I point the shotgun at the guard again and give him a fresh set of instructions, and a few seconds later he’s lying on the floor naked with one hand wrapped through the base of the bed frame and cuffed to his ankle. I take his phone and keys and step back to the other side of the curtain. The other five men still appear to be asleep. A nurse walks past the open doorway to the corridor but doesn’t look in. She’s probably so used to never seeing a security guard sitting outside the room that she doesn’t notice him missing. I give her a few seconds’ head start, then follow her out. She goes one way and I go the other, heading toward a row of wheelchairs I spotted earlier.

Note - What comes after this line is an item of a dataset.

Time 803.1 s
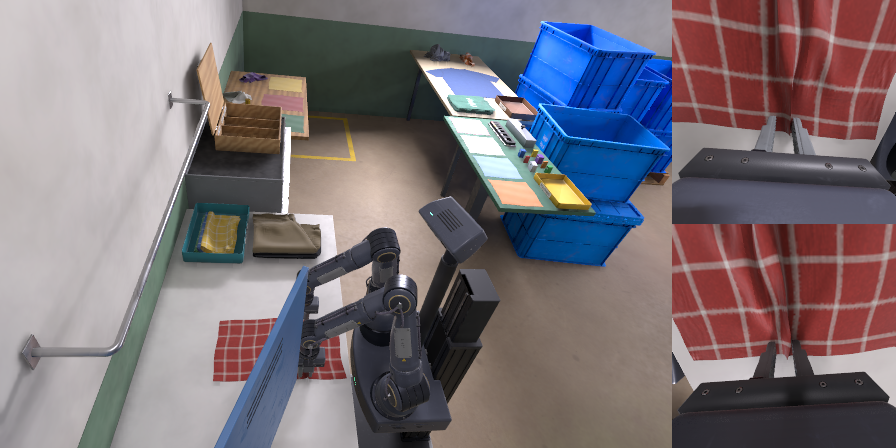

I get back to my father and half of me expects him to be gone and the other half expects him to have killed the guard, but nothing has changed—he’s still lying on the bed. I slip the IV needle out of his wrist and help him into the security guard’s clothes, which are a bit big but better than the hospital gown. He winces and breathes heavily, and does more of the same when I get him into the wheelchair. He holds his hands over the area where half a day ago surgeons were busy at work, and he keeps them snug against the wound as if trying to hold parts of himself inside.